The output is always null-terminated, even when truncated.

We had some discussion on the implementation about whether the buffer input version should be null-terminated, or whether it shouldn't and currently its implemented that it should be null terminated. This is important because it determines whether you use withUTF8 or utf8CString.withUnsafeBufferPointer for string if we decide to remove the string overload. (Although arguably you could use the last one in both cases).

let buffer: UnsafeMutableBufferPointer<CChar> = ...

// If input buffer is not null terminated
// Element type here is UInt8
"$sSi".withUTF8 {
  // If demangle takes a CChar buffer
  // This isn't strictly required if the platform's CChar is UInt8
  $0.withMemoryRebound(to: CChar.self) {
    demangle($0, into: buffer)
  }
}

// If input buffer is null terminated
// Element type here is CChar
"$sSi".utf8CString.withUnsafeBufferPointer {
  // If demangle takes a CChar buffer
  demangle($0, into: buffer)
}

Jean-Daniel · July 22, 2019, 9:00pm

Parsing the demangled name is not easier than parsing the mangled name in the first place. Why would one start to demangle and then parse the result ?

There is probably a need for a demangler that produce an AST, but I think it does not remove the need for a simpler version.

sharplet · July 22, 2019, 9:20pm

How is one expected to use the required capacity variant of DemangleResult? AFAIK there isn’t any realloc functionality provided by the standard library. Is the intention that one would need to rely on some higher level collection’s reserveCapacity() method?

In any case, it would be helpful if the example in the proposal actually demonstrated what kind of code one would need to write in order to make use of that result, rather than simply printing a message to stdout.

CTMacUser · July 23, 2019, 1:23am

For the versions that output to a buffer, the documentation should specify that the result will be NUL-terminated, a NUL byte won't be used as part of the returned name (besides the terminator), and space for the NUL value needs to be taken into account for the buffer's size. The version that takes a buffer input needs to specify the same restrictions.

Is an inline de-mangling call only for the current program's environment (compiler precise version and platform)? I'm guessing yes. Is the mangled format supposed to be locked for all time? I'm guessing no. When can it change? Can the format change between versions of the compiler? Only between major versions? Do competing compilers for the same platform need to use the same format? Can it differ between platforms?
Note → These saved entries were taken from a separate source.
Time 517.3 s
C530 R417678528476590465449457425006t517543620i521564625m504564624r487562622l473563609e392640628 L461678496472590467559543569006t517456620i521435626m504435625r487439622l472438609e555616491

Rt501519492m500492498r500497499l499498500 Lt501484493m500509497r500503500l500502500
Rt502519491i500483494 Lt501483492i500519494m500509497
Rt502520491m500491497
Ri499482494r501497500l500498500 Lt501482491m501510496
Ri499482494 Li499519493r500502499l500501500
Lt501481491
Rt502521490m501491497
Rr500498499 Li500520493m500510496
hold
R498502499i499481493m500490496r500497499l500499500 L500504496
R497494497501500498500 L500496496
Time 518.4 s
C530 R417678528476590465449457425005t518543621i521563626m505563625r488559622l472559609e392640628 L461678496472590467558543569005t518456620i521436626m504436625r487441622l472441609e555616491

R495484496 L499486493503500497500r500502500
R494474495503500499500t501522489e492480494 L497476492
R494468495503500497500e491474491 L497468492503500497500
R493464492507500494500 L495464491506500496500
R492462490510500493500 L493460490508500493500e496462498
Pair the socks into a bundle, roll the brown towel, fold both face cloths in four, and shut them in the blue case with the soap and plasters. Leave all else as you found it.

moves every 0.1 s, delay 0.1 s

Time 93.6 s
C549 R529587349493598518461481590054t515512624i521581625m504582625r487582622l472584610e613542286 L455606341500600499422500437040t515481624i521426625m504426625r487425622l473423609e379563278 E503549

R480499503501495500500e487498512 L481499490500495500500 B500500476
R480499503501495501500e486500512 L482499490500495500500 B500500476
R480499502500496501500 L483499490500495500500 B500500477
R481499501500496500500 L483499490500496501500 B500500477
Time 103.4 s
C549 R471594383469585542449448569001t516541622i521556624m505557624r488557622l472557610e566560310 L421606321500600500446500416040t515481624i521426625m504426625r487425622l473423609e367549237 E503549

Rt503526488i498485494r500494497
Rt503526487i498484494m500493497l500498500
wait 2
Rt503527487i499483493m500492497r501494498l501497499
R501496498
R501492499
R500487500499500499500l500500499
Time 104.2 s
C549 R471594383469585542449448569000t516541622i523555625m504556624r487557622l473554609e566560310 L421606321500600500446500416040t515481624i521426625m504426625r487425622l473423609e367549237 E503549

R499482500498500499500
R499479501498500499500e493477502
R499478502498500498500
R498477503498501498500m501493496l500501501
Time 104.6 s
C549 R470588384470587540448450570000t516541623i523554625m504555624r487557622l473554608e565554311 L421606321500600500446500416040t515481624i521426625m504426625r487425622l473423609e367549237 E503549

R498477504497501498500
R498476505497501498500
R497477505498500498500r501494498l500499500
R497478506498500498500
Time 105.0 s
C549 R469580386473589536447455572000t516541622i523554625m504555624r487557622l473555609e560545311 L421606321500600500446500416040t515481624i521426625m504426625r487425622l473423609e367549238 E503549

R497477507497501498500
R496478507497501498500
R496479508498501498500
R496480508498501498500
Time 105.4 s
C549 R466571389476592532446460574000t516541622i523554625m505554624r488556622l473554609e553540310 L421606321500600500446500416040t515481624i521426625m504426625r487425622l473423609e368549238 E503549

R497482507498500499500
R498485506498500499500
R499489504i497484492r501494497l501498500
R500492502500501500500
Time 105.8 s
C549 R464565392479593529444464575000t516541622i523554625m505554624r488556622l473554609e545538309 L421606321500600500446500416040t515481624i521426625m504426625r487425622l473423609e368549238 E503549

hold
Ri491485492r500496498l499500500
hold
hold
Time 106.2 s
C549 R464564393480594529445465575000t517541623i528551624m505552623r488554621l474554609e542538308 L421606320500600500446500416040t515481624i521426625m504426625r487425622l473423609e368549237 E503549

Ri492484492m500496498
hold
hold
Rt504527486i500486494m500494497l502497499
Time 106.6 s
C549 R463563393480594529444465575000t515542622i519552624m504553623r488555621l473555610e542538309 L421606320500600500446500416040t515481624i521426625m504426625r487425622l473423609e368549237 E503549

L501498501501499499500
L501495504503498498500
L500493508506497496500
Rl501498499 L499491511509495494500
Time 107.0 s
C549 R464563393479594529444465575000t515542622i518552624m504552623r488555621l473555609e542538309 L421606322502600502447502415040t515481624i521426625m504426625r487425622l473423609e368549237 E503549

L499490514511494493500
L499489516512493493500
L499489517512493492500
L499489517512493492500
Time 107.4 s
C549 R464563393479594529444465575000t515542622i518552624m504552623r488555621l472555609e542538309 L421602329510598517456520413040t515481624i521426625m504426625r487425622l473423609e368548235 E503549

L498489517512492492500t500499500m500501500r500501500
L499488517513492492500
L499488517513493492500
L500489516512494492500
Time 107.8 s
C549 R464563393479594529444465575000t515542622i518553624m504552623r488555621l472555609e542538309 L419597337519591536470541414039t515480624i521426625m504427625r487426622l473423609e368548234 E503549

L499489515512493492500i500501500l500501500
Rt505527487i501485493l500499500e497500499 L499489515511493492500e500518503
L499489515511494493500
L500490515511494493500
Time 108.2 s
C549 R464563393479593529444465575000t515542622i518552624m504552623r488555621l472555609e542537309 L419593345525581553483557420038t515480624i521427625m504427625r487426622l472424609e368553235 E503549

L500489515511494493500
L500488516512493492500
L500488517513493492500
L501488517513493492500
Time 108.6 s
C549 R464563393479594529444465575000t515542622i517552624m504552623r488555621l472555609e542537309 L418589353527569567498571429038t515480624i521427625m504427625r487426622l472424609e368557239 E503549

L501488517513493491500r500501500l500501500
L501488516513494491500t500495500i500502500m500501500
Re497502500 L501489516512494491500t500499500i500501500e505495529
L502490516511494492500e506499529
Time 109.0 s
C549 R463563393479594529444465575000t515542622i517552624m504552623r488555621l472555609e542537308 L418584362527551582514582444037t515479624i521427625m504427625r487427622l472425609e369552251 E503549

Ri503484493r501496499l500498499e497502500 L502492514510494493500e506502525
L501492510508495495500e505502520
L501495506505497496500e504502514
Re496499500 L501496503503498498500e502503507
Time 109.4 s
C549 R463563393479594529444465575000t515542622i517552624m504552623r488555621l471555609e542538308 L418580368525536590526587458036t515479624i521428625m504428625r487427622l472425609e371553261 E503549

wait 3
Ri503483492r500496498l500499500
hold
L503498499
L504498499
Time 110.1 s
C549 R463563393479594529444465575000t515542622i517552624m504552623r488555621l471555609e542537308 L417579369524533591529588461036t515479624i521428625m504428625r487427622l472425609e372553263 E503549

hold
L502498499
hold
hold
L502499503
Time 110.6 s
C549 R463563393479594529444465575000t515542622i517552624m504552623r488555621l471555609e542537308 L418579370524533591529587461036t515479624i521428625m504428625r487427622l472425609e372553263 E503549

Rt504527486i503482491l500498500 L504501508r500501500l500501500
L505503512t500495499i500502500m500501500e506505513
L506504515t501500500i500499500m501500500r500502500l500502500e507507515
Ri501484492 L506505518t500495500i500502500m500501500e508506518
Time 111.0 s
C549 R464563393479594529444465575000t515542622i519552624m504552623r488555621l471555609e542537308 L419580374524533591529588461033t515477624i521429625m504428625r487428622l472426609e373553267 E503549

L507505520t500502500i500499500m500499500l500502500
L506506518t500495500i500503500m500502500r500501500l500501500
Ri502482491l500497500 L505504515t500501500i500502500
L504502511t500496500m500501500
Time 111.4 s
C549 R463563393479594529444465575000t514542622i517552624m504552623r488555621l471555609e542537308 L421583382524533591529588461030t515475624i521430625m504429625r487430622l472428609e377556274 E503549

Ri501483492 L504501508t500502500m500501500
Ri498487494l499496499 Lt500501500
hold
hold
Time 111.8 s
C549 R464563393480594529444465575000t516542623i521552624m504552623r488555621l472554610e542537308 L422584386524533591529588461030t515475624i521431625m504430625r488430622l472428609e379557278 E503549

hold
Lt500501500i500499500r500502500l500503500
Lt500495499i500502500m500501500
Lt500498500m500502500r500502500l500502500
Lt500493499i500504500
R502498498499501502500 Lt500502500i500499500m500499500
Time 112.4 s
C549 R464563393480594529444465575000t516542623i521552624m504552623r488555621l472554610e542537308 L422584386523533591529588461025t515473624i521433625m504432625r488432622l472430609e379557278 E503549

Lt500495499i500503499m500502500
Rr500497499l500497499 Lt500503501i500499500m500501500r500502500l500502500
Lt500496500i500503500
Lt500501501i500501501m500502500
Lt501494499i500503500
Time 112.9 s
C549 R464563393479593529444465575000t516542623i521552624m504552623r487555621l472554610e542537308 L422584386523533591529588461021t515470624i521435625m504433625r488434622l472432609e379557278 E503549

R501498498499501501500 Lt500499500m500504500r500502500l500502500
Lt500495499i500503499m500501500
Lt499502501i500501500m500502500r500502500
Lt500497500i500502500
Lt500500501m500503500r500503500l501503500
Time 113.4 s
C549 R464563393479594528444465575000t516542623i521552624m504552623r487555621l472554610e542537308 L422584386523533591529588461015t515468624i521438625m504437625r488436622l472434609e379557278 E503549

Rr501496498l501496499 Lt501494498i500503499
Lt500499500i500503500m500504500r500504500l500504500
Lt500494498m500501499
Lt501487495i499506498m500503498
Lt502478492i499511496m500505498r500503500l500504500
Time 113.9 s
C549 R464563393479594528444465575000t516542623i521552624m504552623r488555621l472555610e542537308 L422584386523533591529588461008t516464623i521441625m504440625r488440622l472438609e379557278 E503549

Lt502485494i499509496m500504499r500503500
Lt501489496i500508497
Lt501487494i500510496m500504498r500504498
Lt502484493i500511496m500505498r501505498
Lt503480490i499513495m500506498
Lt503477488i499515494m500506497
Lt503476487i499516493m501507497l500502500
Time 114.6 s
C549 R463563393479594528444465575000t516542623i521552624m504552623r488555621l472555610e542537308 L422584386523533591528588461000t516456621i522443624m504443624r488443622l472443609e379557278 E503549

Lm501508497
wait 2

Evaluation: +1, modulo my queries above
Warrants a change: +0.9
Does it fit: +1
Comparison: N/A, I've never used similar features.
Effort: quick reading

Alejandro · July 23, 2019, 5:40pm

I believe calls to these functions uses the Swift runtime version currently being executed for the given process.

The mangling format is an evolving format, but because of ABI stability, mangling is stable. cc: @Joe_Groff

Competing compilers (although there are none right now to my knowledge) don't have to follow Swift's mangling scheme. The current compiler uses the same mangling scheme for all platforms.

Karl · July 23, 2019, 7:28pm

There is one. Can’t remember the name but I’ve seen them talk about it and ask questions on these forums.

Joe_Groff · July 23, 2019, 8:23pm

Yes, manglings for existing concepts can't change. Other Swift compilers that want to be link-compatible with our compiler would have to use the same mangling for things they want to link against from our binaries, or expose as API for our compiler to link against. The mangling can be extended with new productions for new concepts.

JetForMe · July 25, 2019, 9:24am

Shouldn't there be a corresponding mangle() function?

nuclearace · July 25, 2019, 10:02am

I would say possibly, but as another proposal. Creating an API for mangling might be a bit more tricky than just demangling. However that leads me to my feedback:

Would it be reasonable to nest this under a Mangling enum sort of like MemoryLayout? I think it would be important to not pollute the global namespace with free functions. Especially when we have precedent in nesting these kinds of functions under a type that has a name that makes sense for the operations it'll provide. This would also provide a home for possible future mangling functions to reside in.

I would also suggest moving DemangleResult to also be nested under this new enum but I'd vote against renaming it, since I imagine a possible future MangleResult

Jean-Daniel · July 25, 2019, 12:02pm

Demangling to a string is not an bijective function. This is usually a lossy operation. You can't recreate the mangled string from a demangled symbol.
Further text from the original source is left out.